Am I a man? Or a woman? Or something else? Internalized transphobia is what happens when trans people unconsciously buy into the belief that, e.g., trans women are really deep down men and trans men are really deep down women. That biology will never change. That biology is destiny – gender is immutable. Often internalized transphobia is based on the toxic idea of cis-normative “Passing”. The idea is that the more you pass as cis then the more of a woman or man you are. We see ourselves in the mirror and see our assigned sex and the darkest thoughts enter our minds. “You’re just a man. What are you doing”. Or we meet a trans women who doesn’t pass perfectly and we can’t help but think “You’re still a man” – I admit I’ve had thoughts like this – I think we all have. Although I don’t have hard evidence I believe EVERYONE who has met a non-passing trans woman has had these thoughts. Even trans people. Trans people are not immune to transphobia. We live it and breath it just like everyone else. You look at someone, they have “masculine” features, and you think “boy”. But our minds like to ignore that many cis women have “masculine” features too. Oh but you might say even the most masculine cis women still is within the “norms” of cis-standards whereas non-passing trans women are “extreme” examples of masculinity. But this is internalized transphobia. It doesn’t matter if even the trans women before you is the tallest women you know. That is no license to assume she must be a man “deep down” because she is extreme on one or two traits. If a trans woman does not pass as cis female we have to fight against our own internal biases to see them as 100% women. We have to have grace for those trans women who have not had the time or opportunity to learn everything about acting/socializing like cis women. Furthermore, and most important, we must divorce ourselves from the idea that cis women define the standard by which socialization must be codified.

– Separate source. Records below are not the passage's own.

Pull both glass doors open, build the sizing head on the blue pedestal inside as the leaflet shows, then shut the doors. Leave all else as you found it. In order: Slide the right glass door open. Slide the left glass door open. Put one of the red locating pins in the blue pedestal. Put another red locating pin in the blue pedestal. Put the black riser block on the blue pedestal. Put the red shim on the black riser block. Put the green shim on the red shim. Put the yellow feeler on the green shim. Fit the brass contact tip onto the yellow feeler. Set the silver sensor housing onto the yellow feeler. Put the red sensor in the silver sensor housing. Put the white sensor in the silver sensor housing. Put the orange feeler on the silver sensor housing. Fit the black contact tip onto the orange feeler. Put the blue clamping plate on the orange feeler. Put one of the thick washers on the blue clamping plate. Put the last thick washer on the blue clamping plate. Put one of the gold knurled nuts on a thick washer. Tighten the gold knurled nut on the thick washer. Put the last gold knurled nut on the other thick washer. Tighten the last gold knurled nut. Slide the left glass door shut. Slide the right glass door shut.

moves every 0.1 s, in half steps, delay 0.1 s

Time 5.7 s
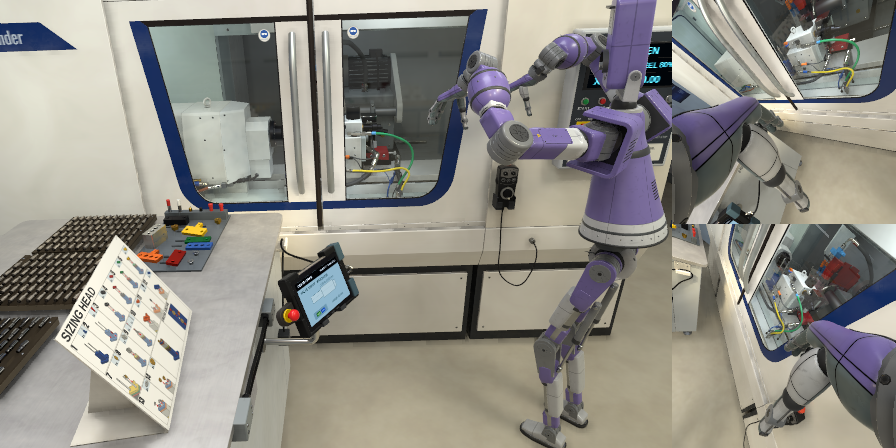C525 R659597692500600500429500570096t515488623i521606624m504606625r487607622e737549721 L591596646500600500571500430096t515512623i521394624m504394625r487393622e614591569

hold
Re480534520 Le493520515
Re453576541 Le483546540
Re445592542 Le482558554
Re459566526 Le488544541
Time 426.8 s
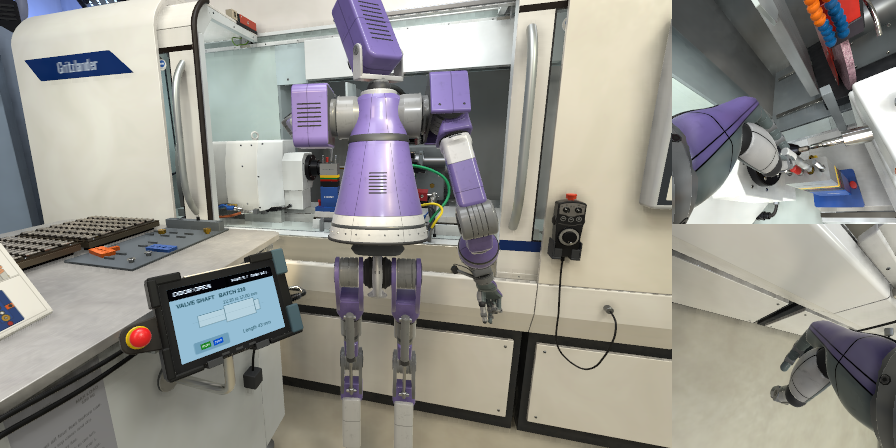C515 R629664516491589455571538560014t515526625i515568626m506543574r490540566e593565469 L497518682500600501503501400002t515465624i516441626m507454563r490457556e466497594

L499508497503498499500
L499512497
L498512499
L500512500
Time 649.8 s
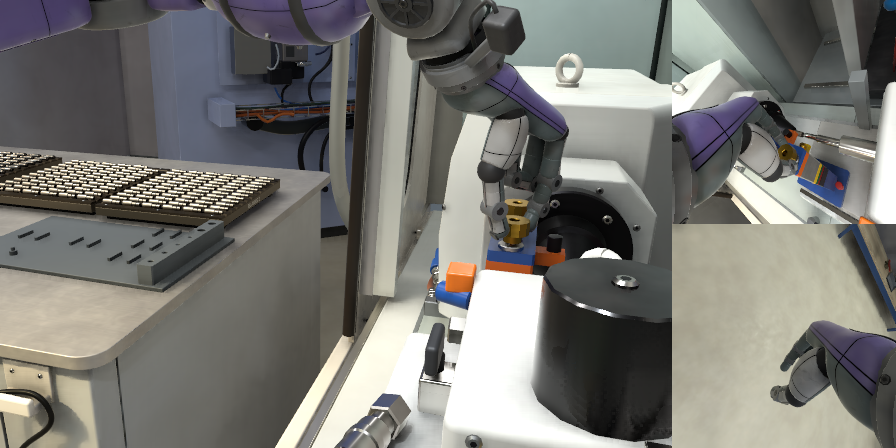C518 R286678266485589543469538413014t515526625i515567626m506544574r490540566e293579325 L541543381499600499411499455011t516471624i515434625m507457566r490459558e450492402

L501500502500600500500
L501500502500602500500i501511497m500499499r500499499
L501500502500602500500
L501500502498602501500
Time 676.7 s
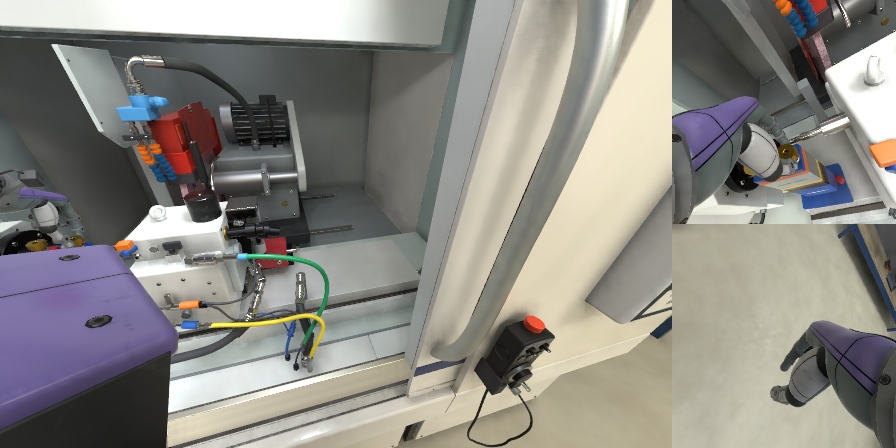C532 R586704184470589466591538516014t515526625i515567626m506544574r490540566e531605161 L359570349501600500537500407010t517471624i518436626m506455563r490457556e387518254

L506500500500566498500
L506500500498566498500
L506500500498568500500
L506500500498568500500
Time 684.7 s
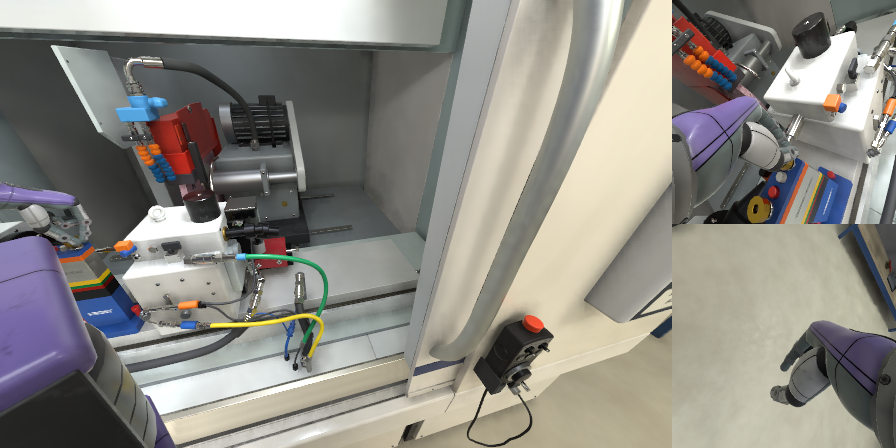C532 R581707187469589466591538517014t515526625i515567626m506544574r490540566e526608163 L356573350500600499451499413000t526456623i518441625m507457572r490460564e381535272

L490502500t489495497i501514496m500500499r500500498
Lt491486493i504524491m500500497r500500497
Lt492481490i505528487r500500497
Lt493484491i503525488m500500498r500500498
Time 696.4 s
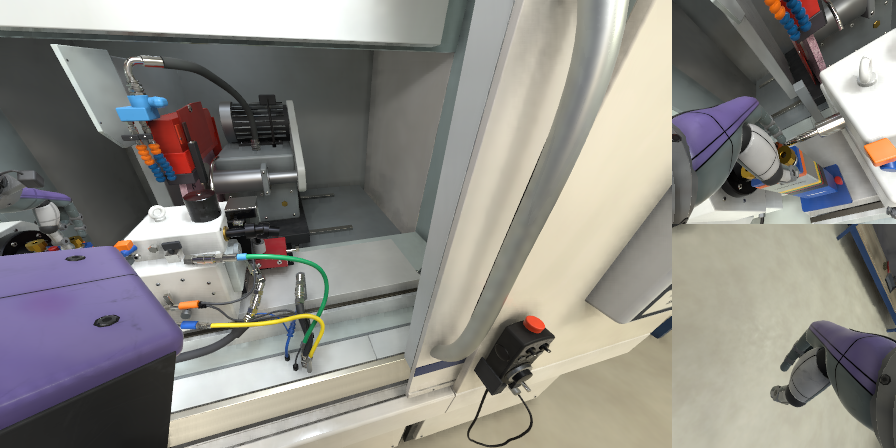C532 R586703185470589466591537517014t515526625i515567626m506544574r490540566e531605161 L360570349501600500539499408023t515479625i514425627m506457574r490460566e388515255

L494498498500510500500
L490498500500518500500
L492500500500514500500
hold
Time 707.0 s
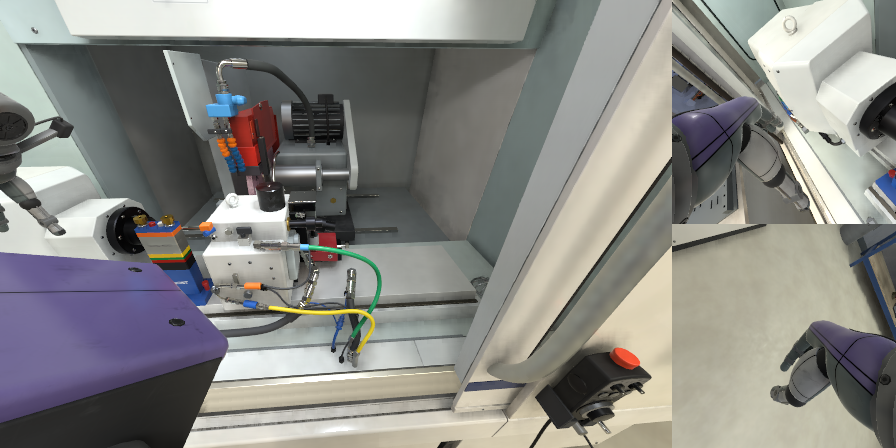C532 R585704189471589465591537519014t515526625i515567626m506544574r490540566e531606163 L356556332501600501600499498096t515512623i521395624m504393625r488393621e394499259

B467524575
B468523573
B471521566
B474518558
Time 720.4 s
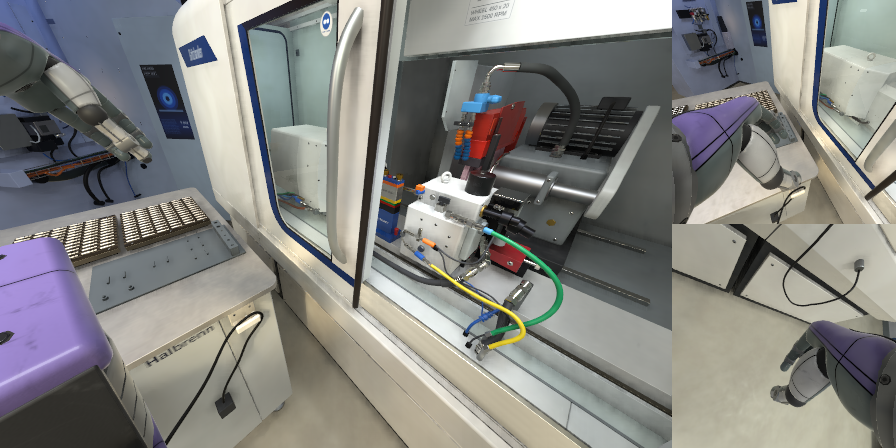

Personally, I don’t care if people think im 100%woman. But that’s just me. I’d be fine with like 70-80% woman. My self identity is not based on rigid binary concepts. I don’t even really identity as a woman simpliciter as in your “average everyday woman”. I see myself as a special kind of woman. A rare kind of woman. A woman that you just don’t meet everyday. But we must be careful. Because just because I’m rare that does not make me less of a woman. We need to reject the idea that the ONLY women are those women who embody cis-normativity 100%. If someone is read as 51% women we need to make room for these being full-fledged members of the category or women. We need to expand the concept of womanhood to make space for trans women who fall into the margins of binary stealth cis-passing normativity. Some trans women are butch, have no interest in passing as cis, and yet are fully comfortable in their own womanhood. Women come in all shapes and sizes. I know this idea is hard to swallow. Many people want to keep things easy were there are only two boxes for gender/gender presentation and everything is neat and tidy and correspondent with biology. But newsflash: biology is messy. Humans are messy. Gender is messy. This isn’t your biology 101 textbook about farm animals. Gender defies easy categorization. This is part of what makes the human experience so interesting. We are generally much more fluid than people believe. The line between men and women is rather thin actually and the boundary is porous.
But the battle with internalized transphobia is to accept this not just at an intellectual level but at a deeper, unconscious, core level. It’s one thing for liberal cis allies to use the right pronouns and treat us on the surface as women. But internalized transphobia deals with those secret thoughts you never share with anyone. It’s that twinge of uncomfort around non-passing trans women. And yes I am focusing on non-passing trans women because non-passing trans men often lead to less unconscious anxiety because they’re simply read as butch lesbians for which there is a socially acceptable category. But there is no acceptable social category for non-passing trans women. We are the fringe. But you know? Confidence is key. Hold your head up high. Be confident in your body language. Have a deep voice? Fuck it? Don’t pass perfectly? Fuck it. I am proud to fly my freak flag. I know not every one is comfortable with that language but for me non-conformity and living outside of society’s shit is a good way to cope with my internalized transphobia and dysphoria. Sure, I still care about passing. I still present femme. But I’m no longer obsessed with my voice. I’ve come to accept my voice. It’s mine. It will probably always be deep. It will always probably bring about occasional dysphoria. But that’s fine. Everyone has something they don’t like about themselves. Cis people also don’t like many parts of themselves. All we can do is work to better ourselves. To be good people.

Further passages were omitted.